This Agreement and any amendments, waivers, consents, or
supplements hereto may be executed in counterparts, each of
which when so executed and delivered shall be deemed an
original, but all such counterparts together shall
constitute but one and the same instrument.  This Agreement
shall become effective against the Borrower, each Lender,
each Issuing Bank and the Administrative Agent on the
Closing Date.  This Agreement and each of the other Loan
Documents shall be construed to the extent reasonable to be
consistent one with the other, but to the extent that the
terms and conditions of this Agreement are actually
inconsistent with the terms and conditions of any other Loan
Document, this Agreement shall govern.

     15.19.  Limitation on Agreements.  All agreements
between the Borrower, the Administrative Agent, each Lender
and each Issuing Bank in the Loan Documents are hereby
expressly limited so that in no event shall any of the Loans
or other amounts payable by the Borrower under any of the
Loan Documents be directly or indirectly secured (within the
meaning of Regulation U) by Margin Stock.

     15.20.  Confidentiality.  Subject to Section 15.01(f),
the Lenders and the Issuing Banks shall hold all nonpublic
information obtained pursuant to the requirements of this
Agreement and identified as such by the Borrower in
accordance with such Lender's or such Issuing Bank's cus-
tomary procedures for handling confidential information of
this nature and in accordance with safe and sound banking
practices and in any event may make disclosure reasonably
required by a bona fide offeree, transferee or participant
in connection with the contemplated transfer or
participation or as required or requested by any
Governmental Authority or representative thereof or pursuant
to legal process and shall require any such offeree,
transferee or participant to agree (and require any of its
offerees, transferees or participants to agree) to comply
with this Section 15.20.  In no event shall any Lender or
any Issuing Bank be obligated or required to return any
materials furnished by the Borrower; provided, however, each
offeree shall be required to agree that if it does not
become a transferee or participant it shall return all
materials furnished to it by the Borrower in connection with
this Agreement.  Any and all confidentiality agreements
entered into between any Lender or any Issuing Bank and the
Borrower shall survive the execution of this Agreement.

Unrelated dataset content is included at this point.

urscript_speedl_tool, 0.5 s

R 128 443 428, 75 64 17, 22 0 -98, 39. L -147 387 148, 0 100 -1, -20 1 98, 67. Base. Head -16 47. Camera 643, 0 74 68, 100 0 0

     15.21.  Entire Agreement.  This Agreement, taken
together with all of the other Loan Documents, embodies the
entire agreement and understanding among the parties hereto
and supersedes all prior agreements and understandings,
written and oral, relating to the subject matter hereof.

     15.22.  Advice of Counsel.  The Borrower and each
Lender and Issuing Bank understand that the Administrative
Agent's counsel represents only the Administrative Agent's
and its Affiliates' interests and that the Borrower, other
Lenders and other Issuing Banks are advised to obtain their
own counsel. The Borrower represents and warrants to the
Administrative Agent and the other Holders that it has
discussed this Agreement with its counsel.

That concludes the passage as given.